I spent today with gulls in a snowstorm, keeping them happy with stale popcorn and bread in hopes of luring an immature Mew Gull into photo range without luck. It was cold, windy, snowing, and dark. Lack of cooperation (by the bird & weather): uncool. The only saving grace was the custom lens & camera cover that my wife made for me, keeping me in business for a few hours without worry of soaking my rig with melting snow.

Last weekend, however, I ran into an uncommonly cooperative Harlan's Hawk (harlani subspecies of Red-tailed Hawk.) I knew I was in business when a jogger with a dog stopped directly underneath the perched bird and it didn't flush- Cool! Not only was it tolerant of such direct approach, but it made 4 forays into a field with tall grass & weeds, staying down long enough each time for me to re-position with the light behind me to get flight shots as it came back up to the cottonwoods over a bike path to peer some more into the field. Definitely the most cooperative Harlan's Hawk I've run into so far.

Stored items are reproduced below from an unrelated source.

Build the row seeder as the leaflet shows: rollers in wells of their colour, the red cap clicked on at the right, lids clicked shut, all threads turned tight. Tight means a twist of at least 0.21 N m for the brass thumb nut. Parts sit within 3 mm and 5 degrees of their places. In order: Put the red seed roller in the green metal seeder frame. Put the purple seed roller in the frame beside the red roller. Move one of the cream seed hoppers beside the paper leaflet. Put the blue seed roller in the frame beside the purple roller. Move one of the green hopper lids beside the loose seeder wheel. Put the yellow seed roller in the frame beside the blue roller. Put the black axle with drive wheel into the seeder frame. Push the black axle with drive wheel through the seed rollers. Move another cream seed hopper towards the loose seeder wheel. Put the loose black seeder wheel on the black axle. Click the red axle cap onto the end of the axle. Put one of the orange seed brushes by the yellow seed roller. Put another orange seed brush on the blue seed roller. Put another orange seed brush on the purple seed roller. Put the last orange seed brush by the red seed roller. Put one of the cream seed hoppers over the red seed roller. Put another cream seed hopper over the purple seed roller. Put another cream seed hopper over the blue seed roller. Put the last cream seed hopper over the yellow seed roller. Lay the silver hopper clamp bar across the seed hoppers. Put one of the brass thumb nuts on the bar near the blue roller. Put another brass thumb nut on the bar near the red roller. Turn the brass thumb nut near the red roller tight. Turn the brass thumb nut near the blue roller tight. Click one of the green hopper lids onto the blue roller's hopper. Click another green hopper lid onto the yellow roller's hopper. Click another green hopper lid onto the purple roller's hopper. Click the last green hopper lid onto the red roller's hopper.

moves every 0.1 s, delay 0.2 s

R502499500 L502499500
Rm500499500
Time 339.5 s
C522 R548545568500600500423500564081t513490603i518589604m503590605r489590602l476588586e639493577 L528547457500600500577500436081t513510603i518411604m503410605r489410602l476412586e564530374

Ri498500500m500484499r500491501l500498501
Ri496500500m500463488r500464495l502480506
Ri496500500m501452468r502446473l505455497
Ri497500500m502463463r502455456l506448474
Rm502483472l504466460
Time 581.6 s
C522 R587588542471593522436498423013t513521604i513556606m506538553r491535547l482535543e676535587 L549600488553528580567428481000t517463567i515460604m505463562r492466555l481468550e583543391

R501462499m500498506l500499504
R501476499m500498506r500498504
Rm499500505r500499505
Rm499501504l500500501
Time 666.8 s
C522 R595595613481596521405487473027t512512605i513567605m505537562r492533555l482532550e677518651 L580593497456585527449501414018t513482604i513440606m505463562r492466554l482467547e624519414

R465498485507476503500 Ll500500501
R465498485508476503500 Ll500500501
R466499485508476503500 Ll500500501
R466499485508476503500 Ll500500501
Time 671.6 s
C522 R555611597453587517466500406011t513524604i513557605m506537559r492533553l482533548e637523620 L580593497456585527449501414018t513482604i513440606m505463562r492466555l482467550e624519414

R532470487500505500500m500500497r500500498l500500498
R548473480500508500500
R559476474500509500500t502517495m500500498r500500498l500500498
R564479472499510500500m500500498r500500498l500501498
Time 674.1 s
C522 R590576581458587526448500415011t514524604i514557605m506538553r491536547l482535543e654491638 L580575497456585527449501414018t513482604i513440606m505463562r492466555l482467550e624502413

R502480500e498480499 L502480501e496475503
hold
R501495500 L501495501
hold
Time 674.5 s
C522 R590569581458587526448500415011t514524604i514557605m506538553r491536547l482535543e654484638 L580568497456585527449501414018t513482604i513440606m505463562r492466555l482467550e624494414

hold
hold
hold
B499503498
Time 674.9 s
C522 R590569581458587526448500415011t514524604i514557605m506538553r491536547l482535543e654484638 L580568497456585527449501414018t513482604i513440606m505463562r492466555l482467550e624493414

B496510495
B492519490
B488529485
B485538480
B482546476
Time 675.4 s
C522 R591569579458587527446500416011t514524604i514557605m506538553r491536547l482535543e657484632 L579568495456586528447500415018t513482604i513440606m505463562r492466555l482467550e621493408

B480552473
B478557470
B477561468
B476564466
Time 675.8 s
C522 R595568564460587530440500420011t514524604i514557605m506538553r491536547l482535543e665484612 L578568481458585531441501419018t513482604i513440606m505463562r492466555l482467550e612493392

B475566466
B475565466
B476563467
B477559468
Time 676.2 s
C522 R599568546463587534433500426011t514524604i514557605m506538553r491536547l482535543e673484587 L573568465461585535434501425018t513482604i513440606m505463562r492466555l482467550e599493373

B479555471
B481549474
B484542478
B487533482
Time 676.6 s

A few of my hawk-pro friends agree that it is a 2nd-year bird (born two summers ago), having retained the outer 4 juvenal primaries (7-10) and a juvenal secondary #4. Those feathers, being older, are bleached a bit. Otherwise it's dark eye and plumage are typical of an adult intermediate-morph Harlan's Hawk.

3 comments:

Christian Nunes said...

Beautiful bird, Bill. I spent some time with a couple on Saturday and have photos posted here at my Flickr page: http://www.flickr.com/photos/christian_nunes/

The Valmont Rd bird might be an intergrade. But do we really know what the heck these things are?? Later!

Anonymous said...

Bill,

I have been looking at your blog for some time now and I must say your photos are always a treat to the senses. These hawk flight pictures are awesome! Thanks so much for sharing your talent - you truly have a gift!

Anonymous said...

Wow, Bill! I believe those are the best Harlan's photos I've ever seen. Like you I've found them to be much warier than "ordinary" Red-tails. Maybe it's the sparsely populated landscapes they nest in, but I always feel lucky to see one less than a quarter mile away.